Of course, the BEST solution is genuine competition, with only enough government regulation to ensure that the market functions well as our primary engine of problem solving creativity. If 50,000 accountable bureaucrats are better than 5,000 secretly colluding oligarchs, then 5,000,000 small and medium-scale businesses are even better. They are more likely - by Hayekian reasoning - to discover the alternate paths and most creative solutions.
{Side note: I would part with many libertarians - and Hayek - in that I believe that markets can and should be "tuned" to shift their incentives in directions that society has chosen, through well-vetted political consensus, to be desirable in the long run, or to take into account externality costs; e.g. tobacco taxes and mileage standards, along with safety and other desiderata. And state intervention that expands the number of savvy, empowered competitors (public health and education for poor kids) is absolutely justifiable in market terms. (And so said Adam Smith.)
{ Finally, in a world where mercantilist hegemonies are running roughshod over market enterprise, some assertive governance is needed, just to protect our own companies from the Marxian "contradictions" that make them easy victims of nationaist-mercantile manipulation, say, by China. The matter is especially severe when such nations are scofflaws toward intellectual property.)
Finally, I am going to be brutally frank again. For the neoconservative movement to haul forth Hayek at this point an howl at Keynes... after their entire movement has seen its credibility destroyed by reality, across the last twenty years, is an ultimate groaner.
Let's put it plain. The neocons can point to NOT A SINGLE CLEAR STATISTICAL METRIC OF NATIONAL HEATH THAT UNAMBIGUOUSLY IMPROVED DURING THEIR TENURE.
Their mythologies lie in ruins, along with our economy, our civil society, our small businesses, our markets, our military, our alliances, our stature and our science. Not one of the bold predictions made by Supply Side economics ever came true. Not one, ever.
Their program of stocking the civil service with industry whores - turning "regulatory capture" into relentless government policy - is now revealed in its full glory, in the Gulf of Mexico... and I am furious at Barrack Obama, for failing to appoint a special prosecutor.
No, I am not claiming tat the Keynsians have it all sussed! It is arguable that the stimulus prevented a FAR deeper depression... most economists think so.
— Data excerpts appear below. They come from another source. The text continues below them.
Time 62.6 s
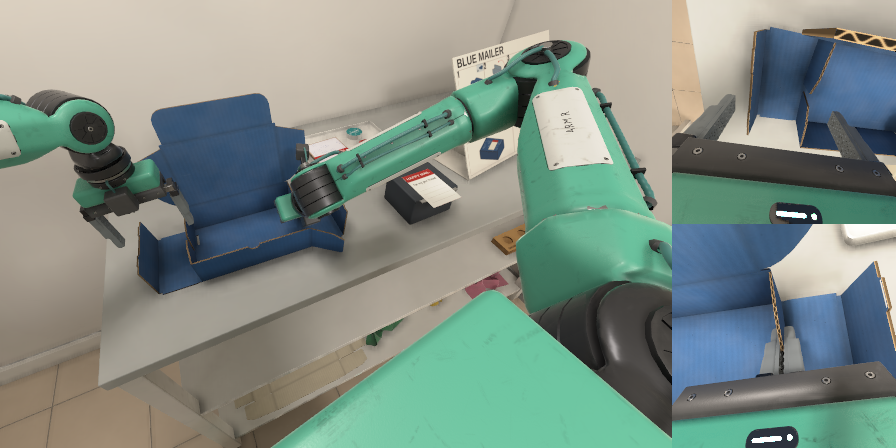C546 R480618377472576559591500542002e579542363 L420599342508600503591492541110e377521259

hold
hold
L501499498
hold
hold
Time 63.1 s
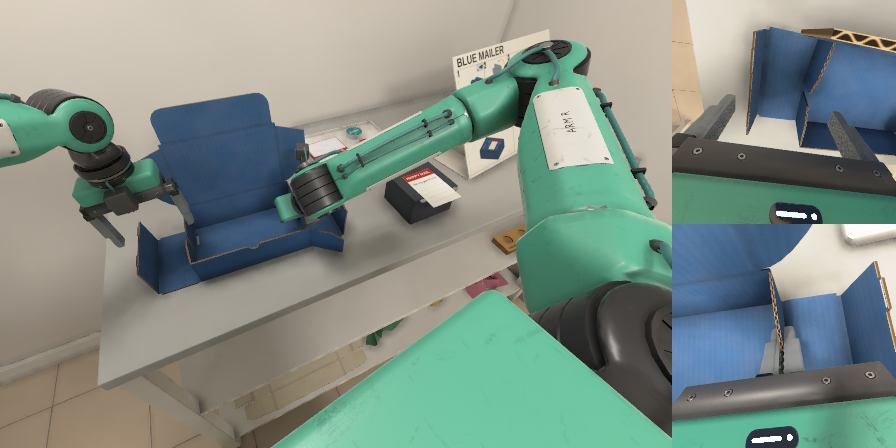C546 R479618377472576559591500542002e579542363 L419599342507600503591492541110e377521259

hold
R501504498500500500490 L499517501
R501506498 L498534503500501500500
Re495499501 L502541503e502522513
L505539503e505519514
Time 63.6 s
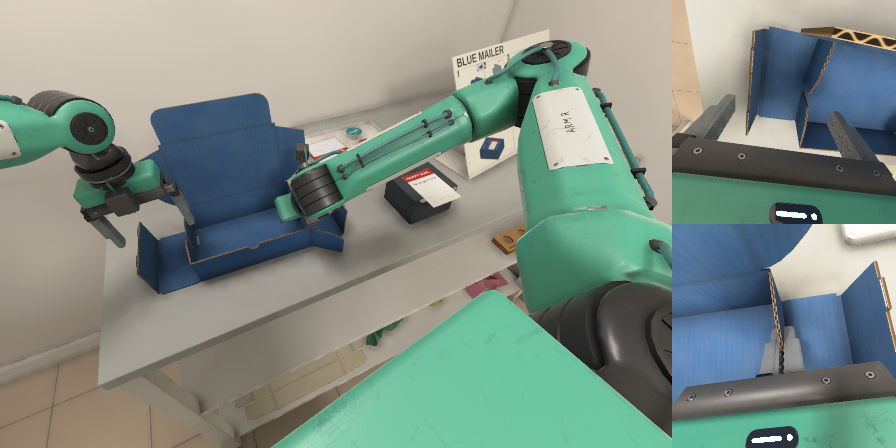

But here's the crux: the Keynsian modality is to "use debt when times are bad and buy down debt when times are good." The test isn't bad time (like now), but DID THE KEYNSIANS BUY DOWN DEBT WHEN TIMES WERE GOOD?
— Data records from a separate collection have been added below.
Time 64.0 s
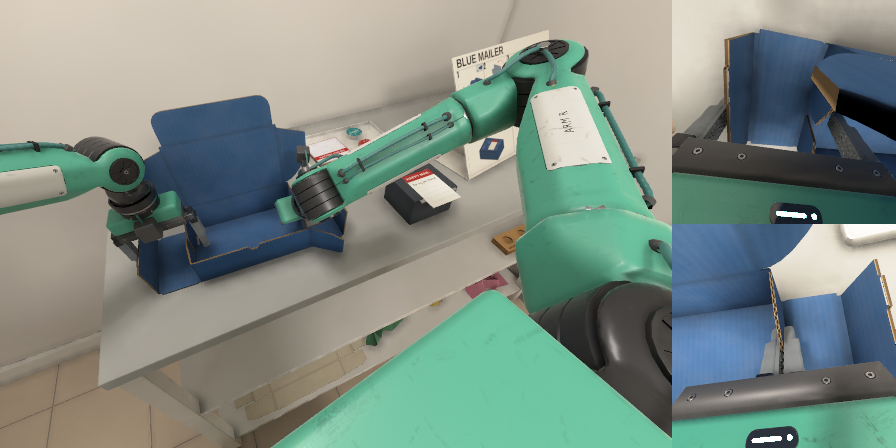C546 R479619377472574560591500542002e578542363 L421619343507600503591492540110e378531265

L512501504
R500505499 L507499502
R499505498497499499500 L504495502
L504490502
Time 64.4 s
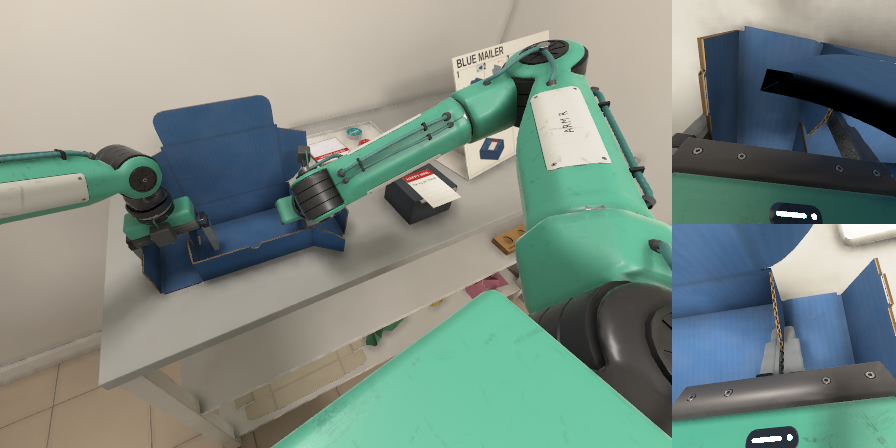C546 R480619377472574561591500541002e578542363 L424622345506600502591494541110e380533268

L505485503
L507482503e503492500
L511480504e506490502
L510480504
The fact is that they did. Under Clinton. He tried to buy down our debt and build a rainy day fund for hard times. If this had been allowed, we would have been in great shape. But instead, the neocons said "give largesse to the oligarchs! The debt will vanish!" Yeah right. Smith knew better, 250 years ago.
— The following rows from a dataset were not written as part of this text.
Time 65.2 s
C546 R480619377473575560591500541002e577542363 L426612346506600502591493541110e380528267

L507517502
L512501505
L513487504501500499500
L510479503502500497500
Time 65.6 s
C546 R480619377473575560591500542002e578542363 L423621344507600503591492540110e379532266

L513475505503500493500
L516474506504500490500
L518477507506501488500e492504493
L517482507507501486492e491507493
No. Excuse me, but I don't think that the neocons have any more right to cite F. Hayek than they do to mention the name of A. Smith. For them to try to take shelter behind such men is a travesty.
Me? I think I'll stick with the democrats and Keynsians a while longer, rather than listen any further to a howling pack of certifiable loons and shills for a new feudal caste. People who drove both capitalism and the nation that I love straight toward an early grave.